Today also saw the announcement of £405 million in funding for other low carbon energy technologies, including wave and tidal devices – a sector where the UK is currently a world leader in research and development.
The new funding will come via existing programmes such as the Environmental Transformation Fund to assist manufacturers to taking their projects from prototype to the commercial stage.
Alan Moore, the chair of the Government’s Renewables Advisory Board and outgoing Chair of BWEA’s Marine Strategy Group said: “The £405M for low carbon technologies development and deployment is a very promising and much needed budget decision.
“The wave and tidal industry has been fighting for support over the past years and only through determined efforts has made steady progress and established the UK as the world leader in this field.
“With this boost we should see the UK speeding the progress towards exploiting our massive indigenous wave and tidal energy potential.”
Philip Sellwood, chief executive of the Energy Saving Trust, made three points.
He said: “Firstly, the government’s announcement on scrappage contradicts the carbon friendly announcements in the budget such as money for electric vehicles and the increase in fuel duty.
This policy will increase car purchase regardless of CO2 emissions and the government has missed a significant opportunity by spending public money to incentivise any car upgrade when they could have incentivised the lowest carbon emission cars.
“Secondly, we welcome this £100m funding for to improve insulation in social housing which will also help to build up the supply chain for other sectors.

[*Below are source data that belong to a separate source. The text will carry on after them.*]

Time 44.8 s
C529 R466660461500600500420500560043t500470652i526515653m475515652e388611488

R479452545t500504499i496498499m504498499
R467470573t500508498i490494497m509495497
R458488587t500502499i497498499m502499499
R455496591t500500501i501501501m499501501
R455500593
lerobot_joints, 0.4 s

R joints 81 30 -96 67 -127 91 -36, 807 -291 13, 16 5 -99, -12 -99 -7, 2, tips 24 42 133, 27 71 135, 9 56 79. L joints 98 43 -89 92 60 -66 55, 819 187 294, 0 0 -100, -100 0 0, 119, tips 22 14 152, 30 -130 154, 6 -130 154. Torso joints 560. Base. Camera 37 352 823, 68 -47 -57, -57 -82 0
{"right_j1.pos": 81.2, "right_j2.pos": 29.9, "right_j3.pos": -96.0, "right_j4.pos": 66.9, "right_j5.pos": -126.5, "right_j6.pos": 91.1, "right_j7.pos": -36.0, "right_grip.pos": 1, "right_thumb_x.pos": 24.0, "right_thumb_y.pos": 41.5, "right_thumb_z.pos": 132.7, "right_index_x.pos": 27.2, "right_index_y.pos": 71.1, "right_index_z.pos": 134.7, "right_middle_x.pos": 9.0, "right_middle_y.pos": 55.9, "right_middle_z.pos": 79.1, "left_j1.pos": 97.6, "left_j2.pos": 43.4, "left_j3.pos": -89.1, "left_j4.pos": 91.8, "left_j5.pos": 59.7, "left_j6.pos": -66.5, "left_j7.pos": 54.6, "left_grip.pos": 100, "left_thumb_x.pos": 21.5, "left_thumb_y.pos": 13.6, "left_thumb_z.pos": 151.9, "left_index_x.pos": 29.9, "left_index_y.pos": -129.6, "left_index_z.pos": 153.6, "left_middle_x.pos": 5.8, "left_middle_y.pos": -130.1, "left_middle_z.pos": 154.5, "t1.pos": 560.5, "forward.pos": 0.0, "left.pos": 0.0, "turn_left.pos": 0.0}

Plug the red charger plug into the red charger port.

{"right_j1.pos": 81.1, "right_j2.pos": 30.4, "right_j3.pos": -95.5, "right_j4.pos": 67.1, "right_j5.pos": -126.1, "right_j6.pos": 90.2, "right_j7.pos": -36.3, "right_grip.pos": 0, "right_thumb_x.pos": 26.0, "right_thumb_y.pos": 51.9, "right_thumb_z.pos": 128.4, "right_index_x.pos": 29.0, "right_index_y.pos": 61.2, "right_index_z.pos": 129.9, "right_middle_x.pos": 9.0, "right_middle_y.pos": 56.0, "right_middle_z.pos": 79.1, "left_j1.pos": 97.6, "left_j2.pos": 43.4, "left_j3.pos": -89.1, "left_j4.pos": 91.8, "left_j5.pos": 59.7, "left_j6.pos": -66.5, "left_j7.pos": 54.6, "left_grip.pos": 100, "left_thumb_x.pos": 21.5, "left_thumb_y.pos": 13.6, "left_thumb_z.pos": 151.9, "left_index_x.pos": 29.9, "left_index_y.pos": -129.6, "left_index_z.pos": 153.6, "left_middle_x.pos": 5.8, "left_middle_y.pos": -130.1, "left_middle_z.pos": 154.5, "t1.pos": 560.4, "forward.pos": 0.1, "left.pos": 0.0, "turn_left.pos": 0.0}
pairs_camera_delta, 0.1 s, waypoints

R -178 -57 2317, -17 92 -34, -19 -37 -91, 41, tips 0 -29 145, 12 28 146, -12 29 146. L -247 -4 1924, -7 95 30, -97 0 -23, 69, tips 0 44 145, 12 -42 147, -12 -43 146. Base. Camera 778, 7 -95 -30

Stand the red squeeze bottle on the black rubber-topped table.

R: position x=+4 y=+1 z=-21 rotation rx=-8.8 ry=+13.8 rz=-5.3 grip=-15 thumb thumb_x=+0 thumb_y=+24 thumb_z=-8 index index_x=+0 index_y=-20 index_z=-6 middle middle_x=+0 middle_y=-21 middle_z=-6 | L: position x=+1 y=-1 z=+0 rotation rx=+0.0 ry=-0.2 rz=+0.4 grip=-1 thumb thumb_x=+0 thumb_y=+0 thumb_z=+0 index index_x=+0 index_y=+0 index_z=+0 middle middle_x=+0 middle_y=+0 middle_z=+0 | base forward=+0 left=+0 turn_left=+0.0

However this must go hand in hand with measures for private sector housing especially those in private rented accommodation.
“We need more policies to support investment in to making energy efficiency for home owners more affordable and easy to do.
“Thirdly, We also welcome the £100m package to build new homes with high energy efficient standards and the extra £405m for extra support for low carbon industries which will help kick start more energy efficient housing developments.
“However Government must then hold these builders accountable to build to a minimum of Code Level 3, enforced properly, and Government must stick to its long term commitment for even higher standard for all new builds.”